Variant(s) implicated in human disease tested (as transgenic human gene, CRX): the R90W and K88N variant forms, and a gene carrying the c.413delT(p.I138fs48) C-terminal deletion have been introduced to flies. These specific variants are implicated in LCA7.
[updated Jul. 2017 by FlyBase; FBrf0222196]
Leber congenital amaurosis comprises a group of early-onset childhood retinal dystrophies characterized by vision loss, nystagmus, and severe retinal dysfunction. Patients usually present at birth with profound vision loss and pendular nystagmus. (summary by Chung and Traboulsi, 2009; pubmed:20006823). [from MIM:204000; 2016.08.27]
Leber congenital amaurosis (LCA) is an inherited retinal degenerative disease characterized by severe loss of vision at birth. Affected infants are often blind at birth. Other symptoms may include crossed eyes (strabismus); rapid, involuntary eye movements (nystagmus); unusual sensitivity to light (photophobia); clouding of the lenses of the eyes (cataracts); and/or a cone shape to the front of the eye (keratoconus). [NORD, Leber Congenital Amaurosis; 2016.08.27]
[LEBER CONGENITAL AMAUROSIS 7; LCA7](https://omim.org/entry/613829)
[CONE-ROD HOMEOBOX-CONTAINING GENE; CRX](https://omim.org/entry/602225)

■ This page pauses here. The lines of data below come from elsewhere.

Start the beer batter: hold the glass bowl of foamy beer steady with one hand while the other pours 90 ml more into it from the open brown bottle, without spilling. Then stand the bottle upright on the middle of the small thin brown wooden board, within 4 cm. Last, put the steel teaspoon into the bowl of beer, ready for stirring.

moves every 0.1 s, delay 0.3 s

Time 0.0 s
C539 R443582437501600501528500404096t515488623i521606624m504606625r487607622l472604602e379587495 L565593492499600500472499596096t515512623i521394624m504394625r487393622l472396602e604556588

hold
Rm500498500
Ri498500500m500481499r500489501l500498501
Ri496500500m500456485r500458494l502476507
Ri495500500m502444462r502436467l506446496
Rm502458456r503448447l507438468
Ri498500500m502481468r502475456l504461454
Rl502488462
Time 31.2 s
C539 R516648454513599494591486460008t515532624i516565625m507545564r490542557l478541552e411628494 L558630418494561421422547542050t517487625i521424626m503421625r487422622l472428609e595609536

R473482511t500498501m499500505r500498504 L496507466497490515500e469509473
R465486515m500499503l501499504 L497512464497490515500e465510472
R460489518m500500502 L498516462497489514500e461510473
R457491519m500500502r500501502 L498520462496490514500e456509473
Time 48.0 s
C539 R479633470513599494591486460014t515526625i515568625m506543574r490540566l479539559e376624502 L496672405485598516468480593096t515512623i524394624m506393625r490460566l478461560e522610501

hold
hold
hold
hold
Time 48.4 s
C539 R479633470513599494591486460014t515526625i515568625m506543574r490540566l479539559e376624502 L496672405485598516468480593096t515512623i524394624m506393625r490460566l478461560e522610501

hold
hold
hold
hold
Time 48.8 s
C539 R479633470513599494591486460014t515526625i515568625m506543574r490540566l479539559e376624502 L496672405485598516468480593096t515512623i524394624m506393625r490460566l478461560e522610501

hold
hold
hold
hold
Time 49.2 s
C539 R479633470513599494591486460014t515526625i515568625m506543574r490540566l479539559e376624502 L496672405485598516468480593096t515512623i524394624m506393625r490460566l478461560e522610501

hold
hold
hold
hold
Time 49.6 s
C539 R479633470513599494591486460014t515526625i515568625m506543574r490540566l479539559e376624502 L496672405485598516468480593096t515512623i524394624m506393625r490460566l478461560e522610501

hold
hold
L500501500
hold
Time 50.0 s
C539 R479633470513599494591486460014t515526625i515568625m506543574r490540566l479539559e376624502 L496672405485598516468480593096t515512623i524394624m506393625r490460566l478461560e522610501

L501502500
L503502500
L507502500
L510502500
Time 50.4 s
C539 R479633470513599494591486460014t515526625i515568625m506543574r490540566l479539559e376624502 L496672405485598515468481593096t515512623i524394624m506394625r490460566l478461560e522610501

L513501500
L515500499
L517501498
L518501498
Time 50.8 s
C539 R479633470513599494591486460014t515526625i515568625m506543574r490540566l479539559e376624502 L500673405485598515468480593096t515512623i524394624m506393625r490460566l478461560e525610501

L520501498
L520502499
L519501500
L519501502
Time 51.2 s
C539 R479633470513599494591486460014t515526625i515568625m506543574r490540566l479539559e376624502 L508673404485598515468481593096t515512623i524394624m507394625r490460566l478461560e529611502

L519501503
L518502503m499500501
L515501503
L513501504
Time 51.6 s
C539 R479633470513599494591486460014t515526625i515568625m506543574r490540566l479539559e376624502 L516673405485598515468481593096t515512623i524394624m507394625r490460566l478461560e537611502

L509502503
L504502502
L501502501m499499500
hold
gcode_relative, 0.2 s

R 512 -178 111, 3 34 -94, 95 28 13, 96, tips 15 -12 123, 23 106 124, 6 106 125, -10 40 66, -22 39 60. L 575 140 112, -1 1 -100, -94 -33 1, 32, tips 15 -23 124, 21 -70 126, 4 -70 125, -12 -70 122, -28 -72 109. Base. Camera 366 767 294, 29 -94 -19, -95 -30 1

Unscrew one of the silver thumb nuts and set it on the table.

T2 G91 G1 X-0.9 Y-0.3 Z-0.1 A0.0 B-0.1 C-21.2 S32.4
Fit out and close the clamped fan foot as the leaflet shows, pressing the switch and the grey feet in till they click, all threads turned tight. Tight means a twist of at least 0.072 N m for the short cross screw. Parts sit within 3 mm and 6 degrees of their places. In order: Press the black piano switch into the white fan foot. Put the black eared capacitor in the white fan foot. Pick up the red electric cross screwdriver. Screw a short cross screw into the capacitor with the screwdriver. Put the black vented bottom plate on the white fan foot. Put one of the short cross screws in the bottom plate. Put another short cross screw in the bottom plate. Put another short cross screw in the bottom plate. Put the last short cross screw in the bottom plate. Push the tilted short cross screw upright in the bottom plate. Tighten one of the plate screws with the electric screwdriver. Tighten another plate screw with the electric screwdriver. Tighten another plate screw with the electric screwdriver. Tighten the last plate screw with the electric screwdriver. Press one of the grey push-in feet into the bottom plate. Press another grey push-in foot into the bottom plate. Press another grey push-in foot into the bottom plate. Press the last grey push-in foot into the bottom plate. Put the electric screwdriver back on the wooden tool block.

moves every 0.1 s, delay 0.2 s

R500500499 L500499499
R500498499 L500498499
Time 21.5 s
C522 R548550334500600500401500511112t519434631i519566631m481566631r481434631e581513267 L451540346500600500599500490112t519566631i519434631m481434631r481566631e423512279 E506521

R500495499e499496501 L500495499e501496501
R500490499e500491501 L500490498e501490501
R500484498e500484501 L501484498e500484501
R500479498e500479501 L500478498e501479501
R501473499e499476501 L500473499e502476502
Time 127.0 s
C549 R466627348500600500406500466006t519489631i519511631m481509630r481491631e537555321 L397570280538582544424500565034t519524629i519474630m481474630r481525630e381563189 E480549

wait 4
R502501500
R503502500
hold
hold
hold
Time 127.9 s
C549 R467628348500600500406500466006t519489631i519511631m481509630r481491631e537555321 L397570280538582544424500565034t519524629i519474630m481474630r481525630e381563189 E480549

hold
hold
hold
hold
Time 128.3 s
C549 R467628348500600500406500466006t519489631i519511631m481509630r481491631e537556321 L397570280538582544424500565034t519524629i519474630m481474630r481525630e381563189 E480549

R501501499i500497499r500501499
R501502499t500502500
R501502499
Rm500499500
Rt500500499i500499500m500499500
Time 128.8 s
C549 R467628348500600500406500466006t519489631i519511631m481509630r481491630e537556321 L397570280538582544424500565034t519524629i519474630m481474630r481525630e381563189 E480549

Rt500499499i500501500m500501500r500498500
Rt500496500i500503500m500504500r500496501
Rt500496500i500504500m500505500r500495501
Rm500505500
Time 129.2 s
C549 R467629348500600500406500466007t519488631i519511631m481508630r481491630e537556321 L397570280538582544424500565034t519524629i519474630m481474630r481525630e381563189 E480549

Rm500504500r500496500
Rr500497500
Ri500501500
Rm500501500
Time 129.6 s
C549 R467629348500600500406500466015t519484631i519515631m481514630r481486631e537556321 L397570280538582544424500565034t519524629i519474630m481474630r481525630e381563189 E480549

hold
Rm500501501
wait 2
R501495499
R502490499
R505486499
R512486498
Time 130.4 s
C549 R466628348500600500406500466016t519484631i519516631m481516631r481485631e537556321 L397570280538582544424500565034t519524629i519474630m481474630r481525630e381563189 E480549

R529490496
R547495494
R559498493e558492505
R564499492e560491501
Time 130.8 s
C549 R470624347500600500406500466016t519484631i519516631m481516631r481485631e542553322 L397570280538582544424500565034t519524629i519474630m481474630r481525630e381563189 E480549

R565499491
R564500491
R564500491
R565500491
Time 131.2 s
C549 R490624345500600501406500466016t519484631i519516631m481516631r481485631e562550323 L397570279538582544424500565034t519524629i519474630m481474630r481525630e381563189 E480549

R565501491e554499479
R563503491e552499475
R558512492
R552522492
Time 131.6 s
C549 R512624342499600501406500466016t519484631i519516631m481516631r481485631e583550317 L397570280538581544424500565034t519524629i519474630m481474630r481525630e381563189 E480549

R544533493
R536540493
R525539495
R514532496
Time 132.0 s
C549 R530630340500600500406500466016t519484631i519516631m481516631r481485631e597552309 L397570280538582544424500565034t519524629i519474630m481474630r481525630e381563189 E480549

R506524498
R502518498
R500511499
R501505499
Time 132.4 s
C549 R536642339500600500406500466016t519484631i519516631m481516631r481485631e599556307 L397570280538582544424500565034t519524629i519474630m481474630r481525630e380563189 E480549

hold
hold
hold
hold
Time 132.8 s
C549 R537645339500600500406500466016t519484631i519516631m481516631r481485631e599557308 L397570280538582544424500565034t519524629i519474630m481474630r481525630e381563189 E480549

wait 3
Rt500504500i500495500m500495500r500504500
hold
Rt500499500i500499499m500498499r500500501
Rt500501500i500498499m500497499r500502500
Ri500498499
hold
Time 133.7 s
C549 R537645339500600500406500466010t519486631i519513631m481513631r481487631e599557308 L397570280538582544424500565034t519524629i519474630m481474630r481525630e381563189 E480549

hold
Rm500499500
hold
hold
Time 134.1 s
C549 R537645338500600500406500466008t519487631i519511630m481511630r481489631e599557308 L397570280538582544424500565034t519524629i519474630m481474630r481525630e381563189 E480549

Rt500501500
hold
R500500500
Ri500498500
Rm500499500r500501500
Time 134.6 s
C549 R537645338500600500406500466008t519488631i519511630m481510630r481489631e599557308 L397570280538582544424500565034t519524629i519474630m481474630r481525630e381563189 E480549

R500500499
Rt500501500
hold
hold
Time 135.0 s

Leber congenital amaurosis 7 can be caused by heterozygous or homozygous mutation in the CRX gene. [from MIM:613829; 2017.06.30]
Many to one: 3 human to one Drosophila; the other human genes are OTX1 and OTX2.
Low- to moderate-scoring ortholog of human genes OTX1, OTX2, and CRX (1 Drosophila to 3 human); Dmel\oc shars 30-36% identity and 40-45% similarity with the human genes.